This is an essay in English grammar, but addressed to logicians and aimed at persuading them to approach their subject grammatically. On the one hand I shall stress the hazards of ignoring the grammatical approach: half of the time the logicians’ “antecedents” and “consequents” are spectral (Part 3), and even when they exist the relation between them is botched (Part 2). On the other hand, no grammatically tenable theory of antecedents and consequents yet existing, I am emboldened to venture a proposal or two of my own (Part 4) in a treatment which I conceive to recommend the attractions of starting with grammar.
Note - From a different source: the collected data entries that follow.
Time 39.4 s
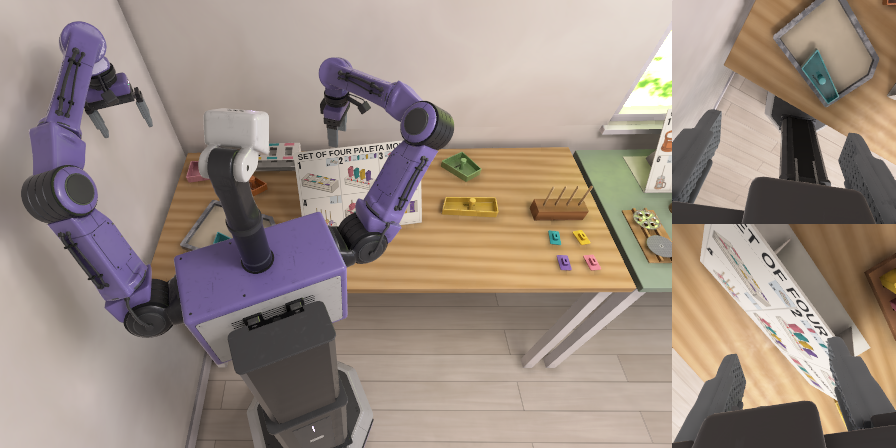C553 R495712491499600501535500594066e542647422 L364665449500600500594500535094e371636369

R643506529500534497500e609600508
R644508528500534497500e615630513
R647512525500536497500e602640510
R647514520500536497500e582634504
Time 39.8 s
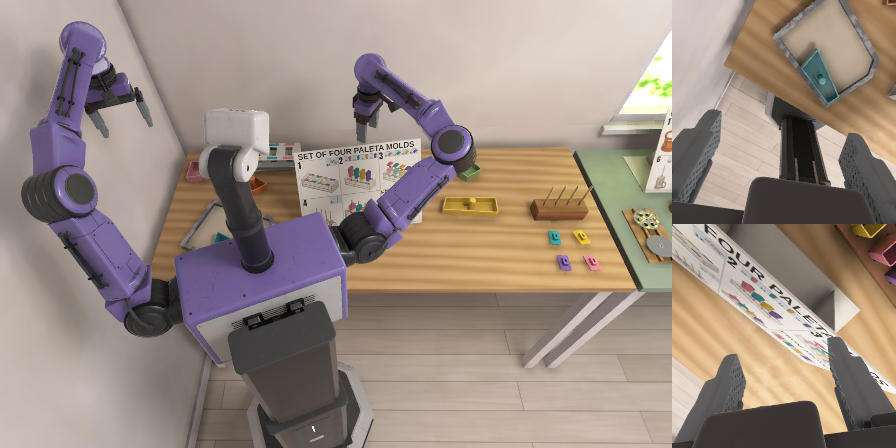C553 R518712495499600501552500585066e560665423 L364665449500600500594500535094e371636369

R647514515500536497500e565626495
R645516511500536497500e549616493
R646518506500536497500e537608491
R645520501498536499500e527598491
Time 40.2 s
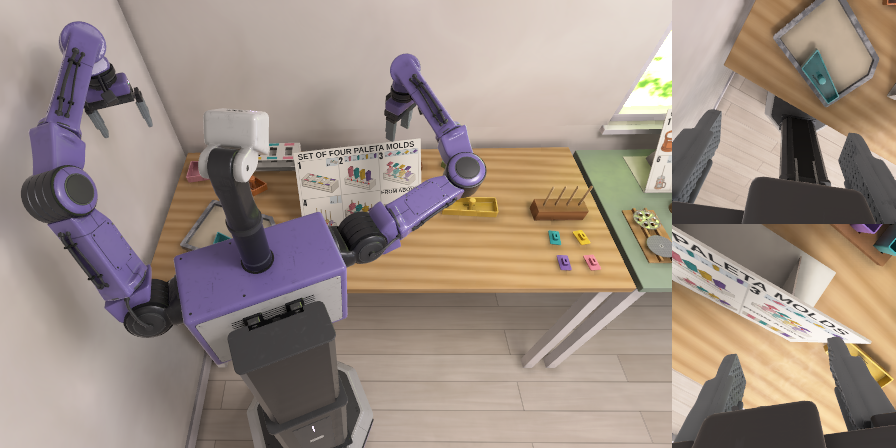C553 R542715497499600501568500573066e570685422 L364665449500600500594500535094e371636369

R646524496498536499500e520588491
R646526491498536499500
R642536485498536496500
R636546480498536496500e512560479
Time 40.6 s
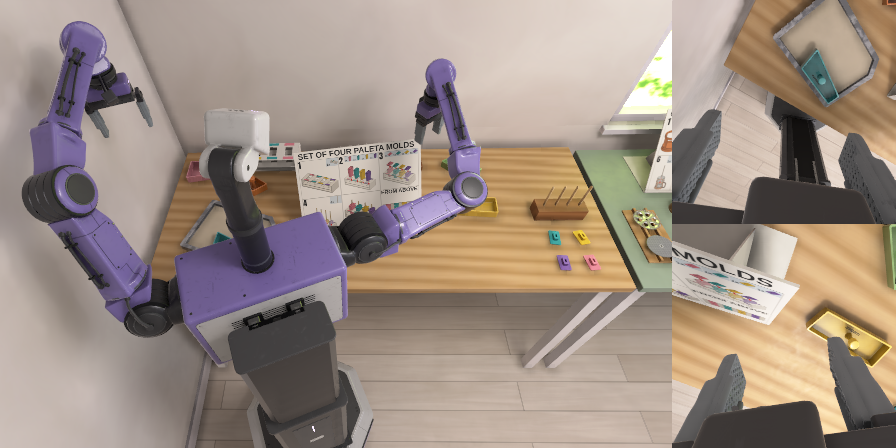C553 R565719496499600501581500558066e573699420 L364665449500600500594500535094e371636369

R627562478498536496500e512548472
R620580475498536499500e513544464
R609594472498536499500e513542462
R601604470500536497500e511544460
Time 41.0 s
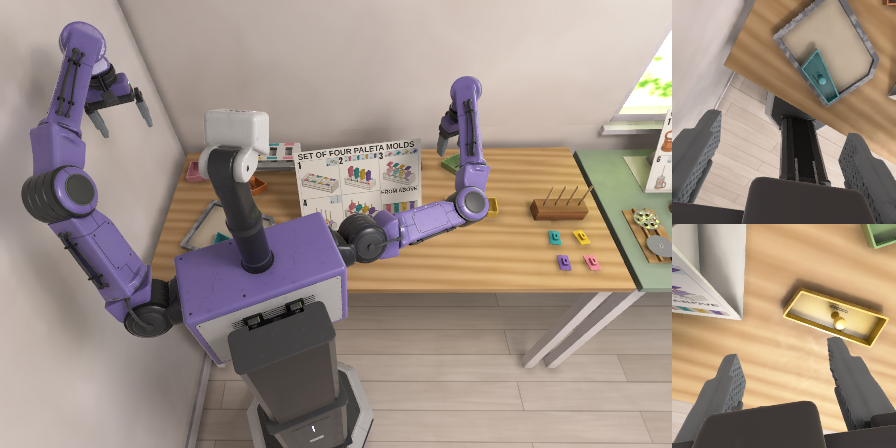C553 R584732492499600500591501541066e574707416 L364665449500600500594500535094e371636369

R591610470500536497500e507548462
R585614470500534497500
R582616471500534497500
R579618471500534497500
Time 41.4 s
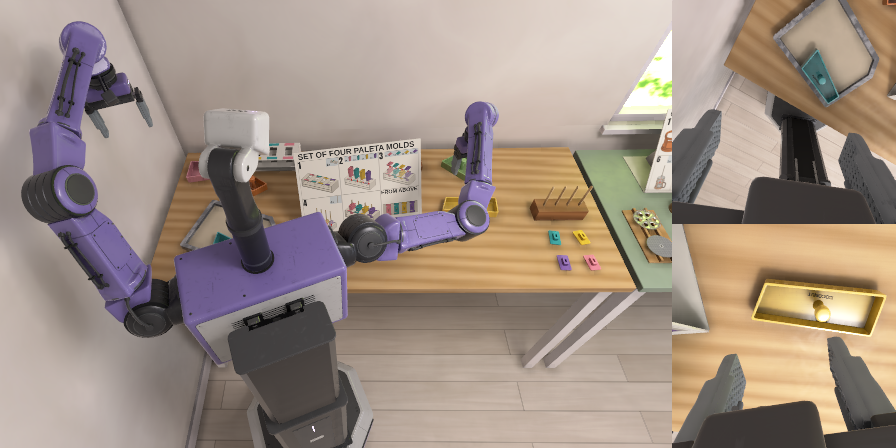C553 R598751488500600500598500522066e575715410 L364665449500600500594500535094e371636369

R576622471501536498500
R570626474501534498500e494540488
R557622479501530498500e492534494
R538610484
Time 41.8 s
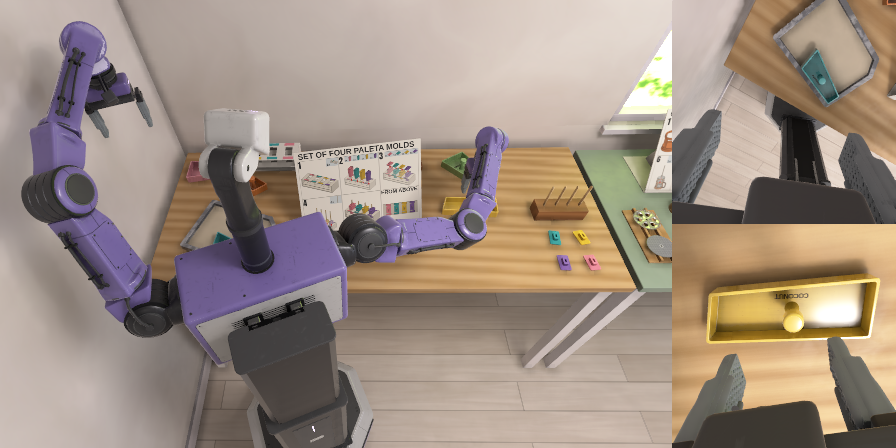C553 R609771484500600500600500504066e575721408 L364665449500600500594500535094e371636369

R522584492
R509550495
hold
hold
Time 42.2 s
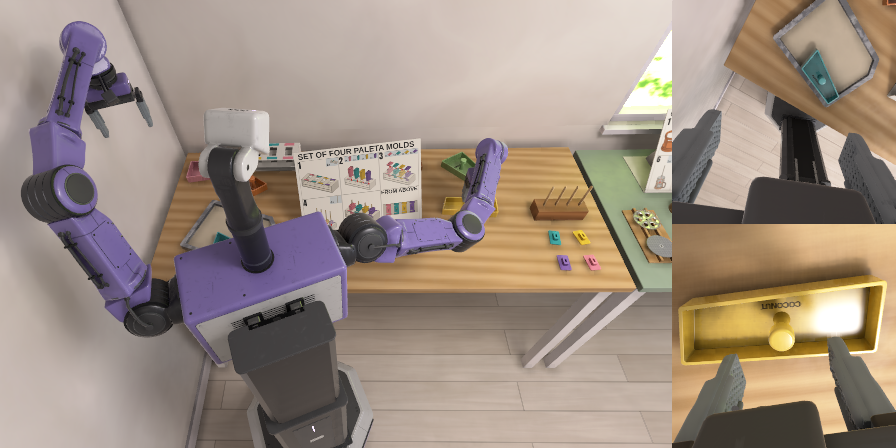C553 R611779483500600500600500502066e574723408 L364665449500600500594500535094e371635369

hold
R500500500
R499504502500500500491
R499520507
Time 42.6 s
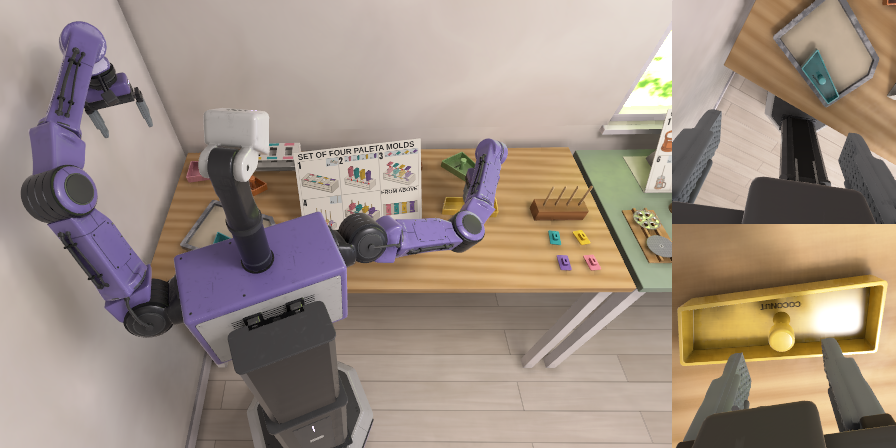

Grammar distinguishes sentences from the informational burdens they are uttered to convey, which I call messages. The distinction is thrust upon us by examples like
(1) If the telephone rang he would ignore it
which can convey either a generalisation about the past or a more particular claim about the future. It is the message that determines the sentence, and not the other way round: English generates the same sentence (1) from two different messages. –By two different encoding programs: the feted connection between “complete” messages and “complete” sentences is that one message is encoded as one sentence by one start-to-finish run through some encoding program of the language. When a sentence S is generated from a message m, I call m an interpretation of S and say that m is encoded as S. English grammar is the empirical study of how English generates sentences from their interpretations.1
Although the sentence does not determine its interpretations, there will often be one interpretation that springs to the hearer’s mind ahead of any other. For example, it is not easily remembered that
(2) If Sir Jasper fell he would be killed,
no less than (1) can be generated from a generalization about the past: at first presentation, (2) automatically exacts its future interpretation. Quite adventitiously, of course. When this sort of thing happens, it is convenient to refer to the dominant message as the ‘natural’ interpretation of its sentence – convenient, at any rate, while no deeper significance is read into the epithet. I shall identify the natural interpretation of the sentence (n) where it exists, as mn. Thus m2 is the future interpretation of (2).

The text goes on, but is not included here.